Tak hanya seks bebas, hamil di luar nikah dan aborsi. Banyak remaja/pelajar di Indonesia juga terjerat narkoba. Baik sebagai pengguna maupun pengedar. Sekitar dua tahun lalu, misalnya, Kompas.tv (15/01/2021) melaporkan bahwa Satuan Reserse Narkoba Polrestabes Semarang berhasil membongkar jaringan narkoba yang melibatkan pelajar sebagai kurir narkoba jenis sabu. Kasus keterlibatan pelajar di dunia narkoba sudah sangat mencemaskan. Survei dari Badan Narkotika Nasional (BNN) dan Lembaga Ilmu Pengetahuan Indonesia (LIPI) menunjukkan ada 2,3 juta pelajar atau mahasiswa di Indonesia pernah mengonsumsi narkoba (CNN Indonesia, 22/06/2019).

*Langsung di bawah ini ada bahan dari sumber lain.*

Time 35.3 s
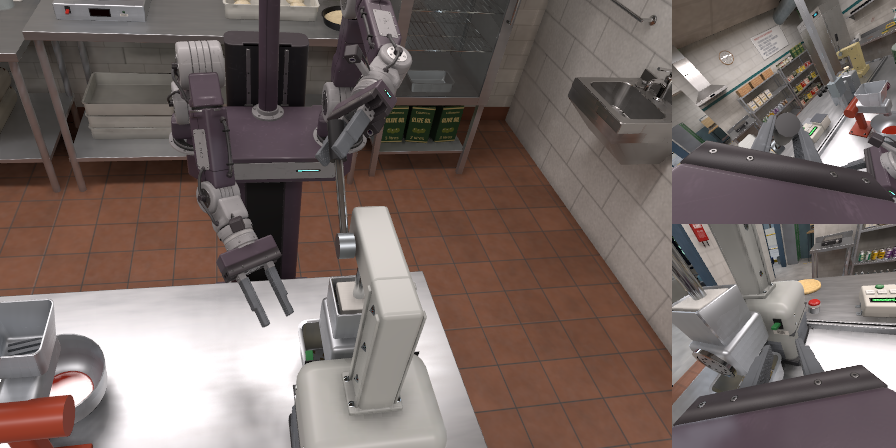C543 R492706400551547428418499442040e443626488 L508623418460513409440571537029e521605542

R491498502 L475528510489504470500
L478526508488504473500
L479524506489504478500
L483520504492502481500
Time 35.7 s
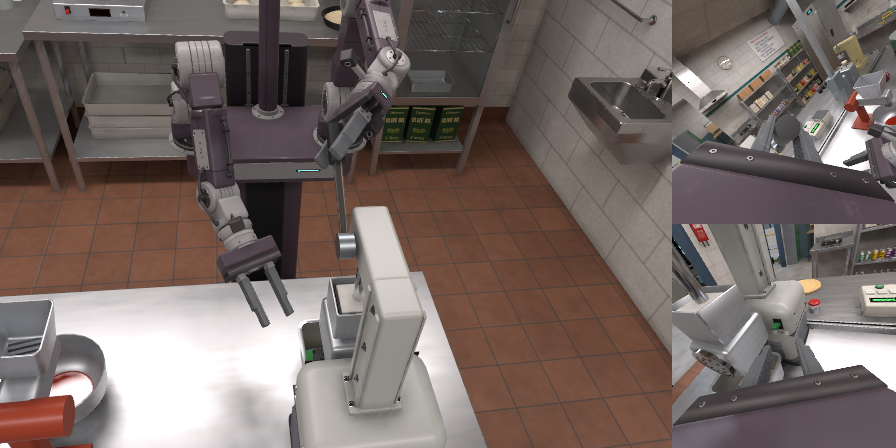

Selain narkoba, kasus tawuran antarpelajar juga sangat mengkhawatirkan. Mereka tidak hanya saling lempar batu, namun sudah menggunakan senjata tajam berbahaya. Tidak sekadar melukai, namun hingga membunuh (CNN Indonesia (23/07/2020).
Itulah sekelumit potret buram krisis moral dan kepribadian pelajar di Indonesia saat ini.

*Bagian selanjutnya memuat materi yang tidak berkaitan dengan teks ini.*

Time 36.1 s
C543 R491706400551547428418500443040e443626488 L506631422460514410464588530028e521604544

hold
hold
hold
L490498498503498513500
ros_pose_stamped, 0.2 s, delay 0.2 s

Kegagalan Sistem Pendidikan Sekuler
Mengapa kondisi yang sangat memprihatinkan di kalangan remaja/pelajar di atas bisa terjadi? Salah satu sebabnya adalah kegagalan sistem pendidikan sekuler yang diterapkan di negeri ini. Anehnya, belakangan sekularisasi pendidikan di Tanah Air makin digencarkan. Peran agama malah akan diminimalkan atau bahkan dihilangkan dari dunia pendidikan.
Beberapa waktu lalu visi pendidikan Indonesia yang dicanangkan Kemendikbud menuai protes keras dari berbagai elemen umat Islam. Pasalnya, visi pendidikan yang tertuang dalam draft Peta Jalan Pendidikan Nasional (PJPN) 2020-2035 itu tidak tercantum lagi frasa agama. Setelah menuai protes tersebut, Kemendikbud kini merevisi draft rumusan PJPN. Namun demikian, hal itu tetap tidak menghapus fakta adanya upaya pengkerdilan agama dalam PJPN. Terlihat jelas pada draft PJPN tersebut tetap tidak memuat frasa agama. Yang ada sekadar frasa akhlak mulia dan budaya.

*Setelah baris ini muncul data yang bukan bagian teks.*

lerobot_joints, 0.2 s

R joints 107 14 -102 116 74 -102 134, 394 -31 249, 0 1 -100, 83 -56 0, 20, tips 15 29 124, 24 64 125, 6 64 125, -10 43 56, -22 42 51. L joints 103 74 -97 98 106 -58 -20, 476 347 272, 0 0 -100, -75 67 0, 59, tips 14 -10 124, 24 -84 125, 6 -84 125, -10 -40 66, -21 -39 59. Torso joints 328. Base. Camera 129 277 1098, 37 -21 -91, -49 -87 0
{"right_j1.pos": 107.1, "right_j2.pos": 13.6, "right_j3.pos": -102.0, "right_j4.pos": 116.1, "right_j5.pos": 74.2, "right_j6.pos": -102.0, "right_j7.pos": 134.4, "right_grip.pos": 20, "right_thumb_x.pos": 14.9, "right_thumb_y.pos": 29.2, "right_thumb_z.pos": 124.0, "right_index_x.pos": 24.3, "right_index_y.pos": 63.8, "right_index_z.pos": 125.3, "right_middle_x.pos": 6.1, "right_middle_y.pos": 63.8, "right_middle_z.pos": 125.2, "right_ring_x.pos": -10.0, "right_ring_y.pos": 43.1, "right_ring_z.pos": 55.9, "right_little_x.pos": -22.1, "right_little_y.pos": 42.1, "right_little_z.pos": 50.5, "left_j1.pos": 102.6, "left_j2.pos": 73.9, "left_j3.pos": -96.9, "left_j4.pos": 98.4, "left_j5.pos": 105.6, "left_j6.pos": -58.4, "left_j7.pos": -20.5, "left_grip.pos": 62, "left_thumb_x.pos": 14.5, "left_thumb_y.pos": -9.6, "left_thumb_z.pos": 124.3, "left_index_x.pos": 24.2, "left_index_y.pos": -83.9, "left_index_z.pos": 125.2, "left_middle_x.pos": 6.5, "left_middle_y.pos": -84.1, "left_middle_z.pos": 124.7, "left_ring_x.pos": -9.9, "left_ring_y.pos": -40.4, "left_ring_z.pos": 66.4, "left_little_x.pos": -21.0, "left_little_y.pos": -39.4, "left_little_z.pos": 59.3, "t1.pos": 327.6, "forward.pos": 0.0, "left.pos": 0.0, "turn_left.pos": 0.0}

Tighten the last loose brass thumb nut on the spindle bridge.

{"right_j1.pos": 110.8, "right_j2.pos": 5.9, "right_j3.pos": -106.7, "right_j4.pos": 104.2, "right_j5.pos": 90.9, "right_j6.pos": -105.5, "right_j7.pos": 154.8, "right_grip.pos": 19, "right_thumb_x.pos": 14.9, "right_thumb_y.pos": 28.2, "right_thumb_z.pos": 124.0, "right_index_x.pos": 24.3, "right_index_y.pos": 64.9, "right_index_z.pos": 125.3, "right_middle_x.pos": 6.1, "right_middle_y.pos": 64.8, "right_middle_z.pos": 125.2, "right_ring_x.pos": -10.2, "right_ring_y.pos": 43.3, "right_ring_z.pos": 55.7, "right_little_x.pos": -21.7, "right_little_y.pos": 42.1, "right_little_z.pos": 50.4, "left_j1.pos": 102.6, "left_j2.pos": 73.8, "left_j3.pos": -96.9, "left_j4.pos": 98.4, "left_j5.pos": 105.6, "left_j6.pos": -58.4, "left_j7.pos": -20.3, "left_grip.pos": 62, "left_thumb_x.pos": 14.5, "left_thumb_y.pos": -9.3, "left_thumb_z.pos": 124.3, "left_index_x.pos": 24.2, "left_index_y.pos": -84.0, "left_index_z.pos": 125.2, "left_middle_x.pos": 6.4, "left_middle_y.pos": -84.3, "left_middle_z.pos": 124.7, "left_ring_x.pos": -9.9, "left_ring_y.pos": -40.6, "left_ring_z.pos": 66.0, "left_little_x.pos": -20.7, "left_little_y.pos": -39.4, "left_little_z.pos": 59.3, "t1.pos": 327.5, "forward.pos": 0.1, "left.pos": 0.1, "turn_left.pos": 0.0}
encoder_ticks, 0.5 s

Indonesia sebagai negeri dengan penduduk Muslim terbesar di dunia tentu terancam bahaya jika pendidikannya minim atau bahkan nir agama. PJPN itu lebih mengarusutamakan aspek pragmatis, yakni sekadar pertimbangan pasar dan ekonomi. Agama tidak mendapatkan perhatian secara semestinya. Misalnya disebutkan bahwa yang menjadi pertimbangan utama penyusunan PJPN itu adalah perubahan teknologi, perubahan sumber-sumber ekonomi Indonesia, kondisi demografi Indonesia, serta kondisi pasar kerja dunia global. Tentu sangat berbahaya mencetak SDM yang unggul secara sains dan teknologi demi tuntutan pasar global, namun lemah dari sisi keterikatan pada ajaran agama (Islam). SDM semacam itu justru berpotensi mengancam negeri ini melalui berbagai perilakunya kelak yang tidak lagi memperhatikan standar agama (Islam) berupa halal dan haram.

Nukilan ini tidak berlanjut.